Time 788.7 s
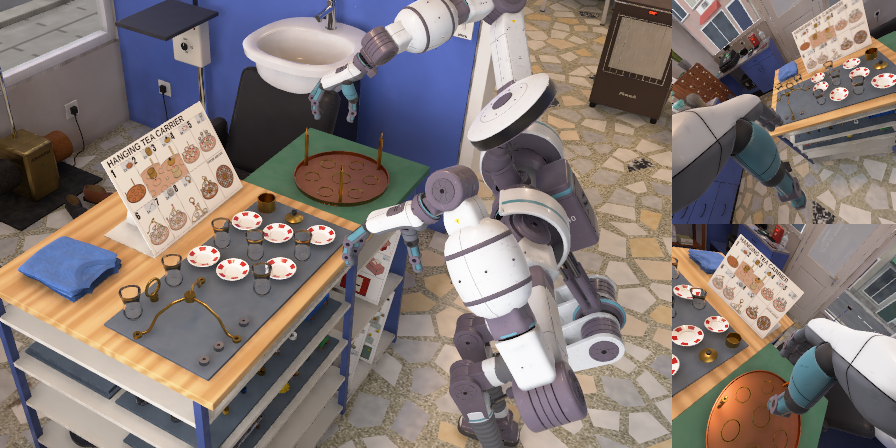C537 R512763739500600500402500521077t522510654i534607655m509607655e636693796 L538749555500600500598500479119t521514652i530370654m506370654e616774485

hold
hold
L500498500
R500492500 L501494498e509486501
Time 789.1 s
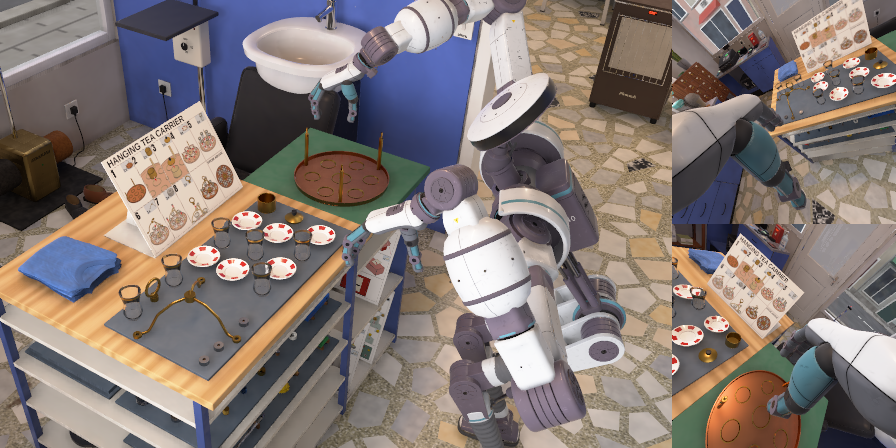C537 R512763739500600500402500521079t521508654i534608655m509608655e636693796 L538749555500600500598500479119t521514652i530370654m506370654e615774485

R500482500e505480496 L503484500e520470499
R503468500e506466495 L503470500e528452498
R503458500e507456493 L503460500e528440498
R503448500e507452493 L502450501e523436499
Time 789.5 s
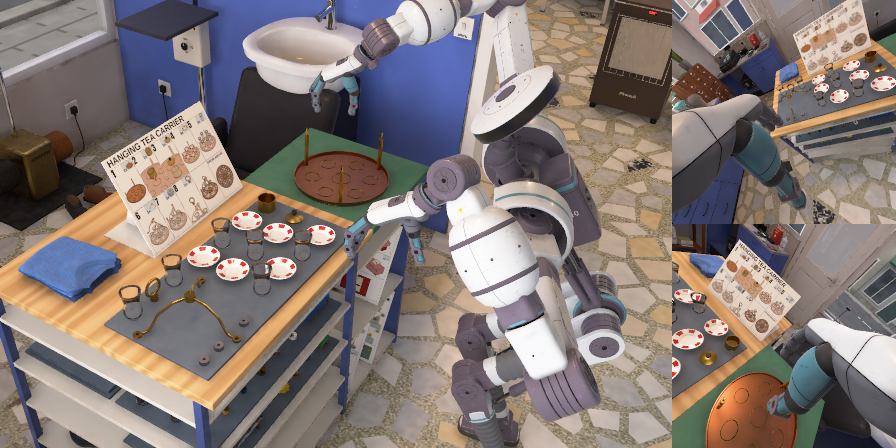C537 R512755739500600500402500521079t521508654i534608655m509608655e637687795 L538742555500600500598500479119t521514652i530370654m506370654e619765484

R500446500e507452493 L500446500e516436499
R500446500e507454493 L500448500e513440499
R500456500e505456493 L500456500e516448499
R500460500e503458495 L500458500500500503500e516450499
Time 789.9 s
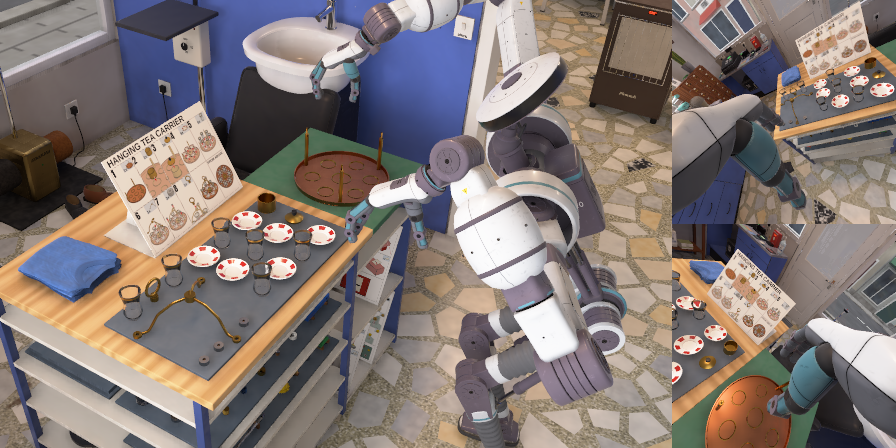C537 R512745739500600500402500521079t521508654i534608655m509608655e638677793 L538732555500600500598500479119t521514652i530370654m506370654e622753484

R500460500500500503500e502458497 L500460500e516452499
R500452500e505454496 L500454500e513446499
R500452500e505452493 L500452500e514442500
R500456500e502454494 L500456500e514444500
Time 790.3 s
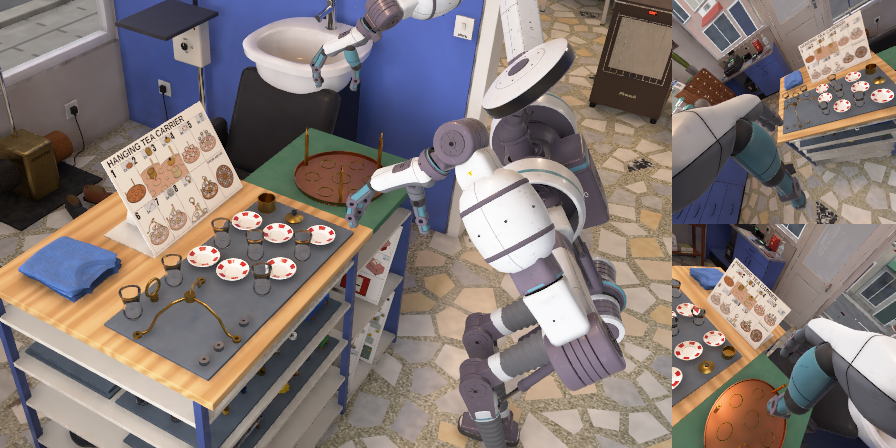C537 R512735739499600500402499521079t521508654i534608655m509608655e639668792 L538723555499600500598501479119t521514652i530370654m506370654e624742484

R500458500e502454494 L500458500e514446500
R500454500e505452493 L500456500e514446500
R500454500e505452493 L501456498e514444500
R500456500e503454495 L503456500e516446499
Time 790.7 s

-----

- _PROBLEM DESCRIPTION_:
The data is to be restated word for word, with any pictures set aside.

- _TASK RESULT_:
Time 788.7 s
C537 R512763739500600500402500521077t522510654i534607655m509607655e636693796 L538749555500600500598500479119t521514652i530370654m506370654e616774485

hold
hold
L500498500
R500492500 L501494498e509486501
Time 789.1 s
C537 R512763739500600500402500521079t521508654i534608655m509608655e636693796 L538749555500600500598500479119t521514652i530370654m506370654e615774485

R500482500e505480496 L503484500e520470499
R503468500e506466495 L503470500e528452498
R503458500e507456493 L503460500e528440498
R503448500e507452493 L502450501e523436499
Time 789.5 s
C537 R512755739500600500402500521079t521508654i534608655m509608655e637687795 L538742555500600500598500479119t521514652i530370654m506370654e619765484

R500446500e507452493 L500446500e516436499
R500446500e507454493 L500448500e513440499
R500456500e505456493 L500456500e516448499
R500460500e503458495 L500458500500500503500e516450499
Time 789.9 s
C537 R512745739500600500402500521079t521508654i534608655m509608655e638677793 L538732555500600500598500479119t521514652i530370654m506370654e622753484

R500460500500500503500e502458497 L500460500e516452499
R500452500e505454496 L500454500e513446499
R500452500e505452493 L500452500e514442500
R500456500e502454494 L500456500e514444500
Time 790.3 s
C537 R512735739499600500402499521079t521508654i534608655m509608655e639668792 L538723555499600500598501479119t521514652i530370654m506370654e624742484

R500458500e502454494 L500458500e514446500
R500454500e505452493 L500456500e514446500
R500454500e505452493 L501456498e514444500
R500456500e503454495 L503456500e516446499
Time 790.7 s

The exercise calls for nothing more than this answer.